Seven of the eleven S&P sector SPDR exchange-traded funds did manage to close in the green on Tuesday, led by the utilities (XLU) and tech (XLK). Communication services (XLC) finished a distant last as Internet stocks sold off and the media agencies took a nasty hit. That group was paced by a 9.1% loss by The Trade Desk (TTD). A bright note? With the exception of those utilities, cyclicals again, in the aggregate, outperformed defensives.

One can easily see that our day-to-day charting of the S&P 500 has been pretty much spot on over several months in predicting shorter-term market behavior. Currently, the bullish trend most recently confirmed or re-confirmed on May 26 remains intact. Relative Strength is still entrenched above the 70 level. It has been there or close to it since mid-April.
Interestingly, as the market has appeared to lose at least some of the wind in its sails over the past two days, the daily moving average convergence divergence appears to be strengthening. The histogram of the 9-day exponential moving average remains slightly negative. A push into positive territory by this component of this indicator would be a short-term bullish signal. Additionally, the 12-day exponential average appears ready to cross above the 26-day EMA with both of those lines residing well above the zero-bound.

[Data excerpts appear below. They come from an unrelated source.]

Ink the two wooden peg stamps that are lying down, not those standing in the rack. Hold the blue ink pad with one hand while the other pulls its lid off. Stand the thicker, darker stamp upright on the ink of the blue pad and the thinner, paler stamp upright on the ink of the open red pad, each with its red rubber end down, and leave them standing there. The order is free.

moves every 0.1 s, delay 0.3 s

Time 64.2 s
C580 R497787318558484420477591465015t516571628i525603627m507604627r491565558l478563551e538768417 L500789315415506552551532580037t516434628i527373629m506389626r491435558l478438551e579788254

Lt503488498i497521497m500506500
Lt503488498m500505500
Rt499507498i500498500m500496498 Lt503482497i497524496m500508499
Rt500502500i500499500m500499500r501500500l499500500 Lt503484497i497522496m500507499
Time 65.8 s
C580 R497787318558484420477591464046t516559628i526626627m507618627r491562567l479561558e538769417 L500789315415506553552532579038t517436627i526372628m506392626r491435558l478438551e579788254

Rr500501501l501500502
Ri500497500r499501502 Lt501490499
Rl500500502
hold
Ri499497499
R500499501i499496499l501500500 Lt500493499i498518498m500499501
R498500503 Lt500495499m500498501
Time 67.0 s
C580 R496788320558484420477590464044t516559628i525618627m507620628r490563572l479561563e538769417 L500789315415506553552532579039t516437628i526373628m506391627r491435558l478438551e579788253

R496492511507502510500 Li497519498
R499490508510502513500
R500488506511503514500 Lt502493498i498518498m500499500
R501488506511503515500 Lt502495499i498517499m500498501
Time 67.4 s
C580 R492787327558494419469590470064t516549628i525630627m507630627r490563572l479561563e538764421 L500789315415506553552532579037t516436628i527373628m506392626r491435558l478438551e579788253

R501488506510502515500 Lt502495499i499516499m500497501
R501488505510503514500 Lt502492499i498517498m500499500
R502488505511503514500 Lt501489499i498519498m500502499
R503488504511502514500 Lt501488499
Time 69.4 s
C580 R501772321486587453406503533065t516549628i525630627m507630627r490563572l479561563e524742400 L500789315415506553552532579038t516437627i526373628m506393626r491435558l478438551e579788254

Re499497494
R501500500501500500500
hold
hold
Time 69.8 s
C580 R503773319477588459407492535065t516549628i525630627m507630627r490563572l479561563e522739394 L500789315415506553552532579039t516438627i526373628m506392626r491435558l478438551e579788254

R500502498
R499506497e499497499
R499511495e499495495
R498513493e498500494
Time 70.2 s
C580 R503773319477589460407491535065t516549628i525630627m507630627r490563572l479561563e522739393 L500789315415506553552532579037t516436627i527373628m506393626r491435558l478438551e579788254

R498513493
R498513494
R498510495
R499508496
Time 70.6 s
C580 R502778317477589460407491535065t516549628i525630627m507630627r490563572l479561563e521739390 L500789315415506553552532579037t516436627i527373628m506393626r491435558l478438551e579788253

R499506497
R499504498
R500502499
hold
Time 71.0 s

Such a reality would be a more medium-term bullish signal and likely force a positive algorithmic reaction across the S&P 500.
Economics
(All Times Eastern)
07:00 – MBA 30 Year Mortgage Rate (Weekly): Last 6.65%.
07:00 – MBA Mortgage Applications (Weekly): Last -8.5% w/w.
08:15 – ADP Employment Change (weekly): Last 109K.
09:45 – S&P Global Services PMI (May-F): Flashed 50.9.
10:00 – ISM Non-Manufacturing Index (Dec): Expecting 53.7, Last 53.6.
10:00 – Factory Orders (Apr): Expecting 3.8% m/m, Last 1.5% m/m.
10:30 – Oil Inventories (Weekly): Last -3.327M.
10:30 – Gasoline Stocks (Weekly): Last -2.572M.
The Treasury & The Fed
(All Times Eastern)
10:00 – Speaker: Treasury Secretary Scott Bessent.
2:00 p.m. – Beige Book.
4:00 – Speaker: Dallas Fed Pres. Lorie Logan.
Today’s Earnings Highlights (Consensus EPS Expectations)
Before the Open: M (.03), MDT (1.55)
After the Close: AVGO (2.40), CRWD (1.07), FIVE (1.76), PVH (1.82), VEEV (2.14)
At the time of publication, Guilfoyle was long CRWD equity. Short MRVL equity.